Archive/File: holocaust/reviews bard.001     
Last-Modified: 1994/09/27

From: (Adam L. Schwartz)
Newsgroups: talk.politics.mideast,soc.culture.jewish
Subject: Book Review: The Abandonment of Americans in Hitler's Camps
Date: 25 Sep 1994 03:01:30 GMT
Organization: University of California, Berkeley
Message-ID: <362p6a$>

Exerpts from:

		    Mitchell Bard (Westview Press)

		     Book Review, by John Rothman

Bard's work discusses the tragedy of U.S. citizens who perished in the
death camps of Nazi Europe.  Who were these people?

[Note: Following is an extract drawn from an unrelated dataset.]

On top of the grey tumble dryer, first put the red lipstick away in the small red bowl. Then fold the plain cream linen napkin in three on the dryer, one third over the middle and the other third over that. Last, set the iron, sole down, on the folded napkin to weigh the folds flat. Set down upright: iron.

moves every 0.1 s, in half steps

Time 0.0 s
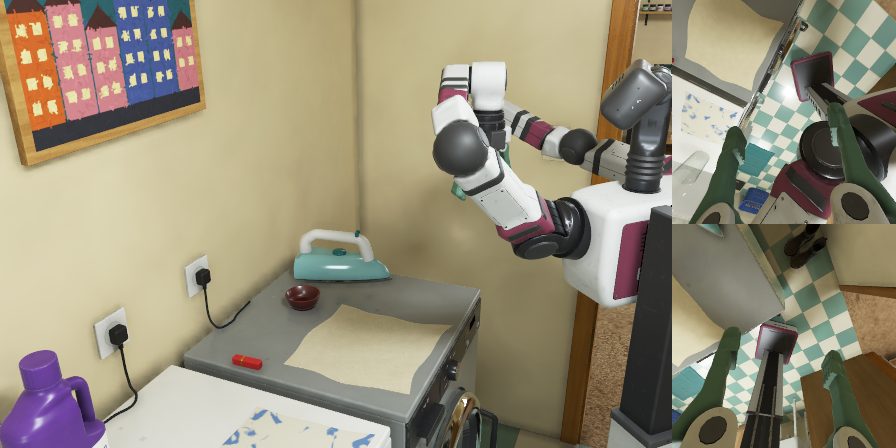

Their ranks included those trapped in Europe as the Second World War
broke out, as well as soldiers in the Army who became prisoners of
war, and American Jewish soldiers identified by the letter "H", for
Hebrew, on their military dog tags.

Most shocking of all, however, was that these American citizens were
abandoned by their government.

According to Bard, it was common knowledge that more than 30,000 were
there during the war.  It also was known that American Jews in Hungary
were being mistreated, and there were U.S. Jews at Bergen-Belsen as
well as in the Warsaw Ghetto.

One American Jewish citizen, Bard writes, was even paraded through
Frankfurt with a sign reading: "I am a member of the race which
started the war."

According to his research, the U.S. government refused to check the
records of passports to find Americans trapped in Europe and was
inflexible in verifying citizenship claims.  In some instances,
U.S. authoriites expected Americans in concentration camps to have
proof of citizenship, even though officials refused to send documents
to help them establish it.

In particular, the fate of Jews who served in the U.S. military and
were captured by the Germans is told in graphic detail.  The trauma of
soldiers being exposed as Jews because of the letter "H" imprinted on
their military dog tags is presented dramatically.

      Adam Schwartz      |  The opinions expressed here are my own  |  and those of anyone who agrees with me.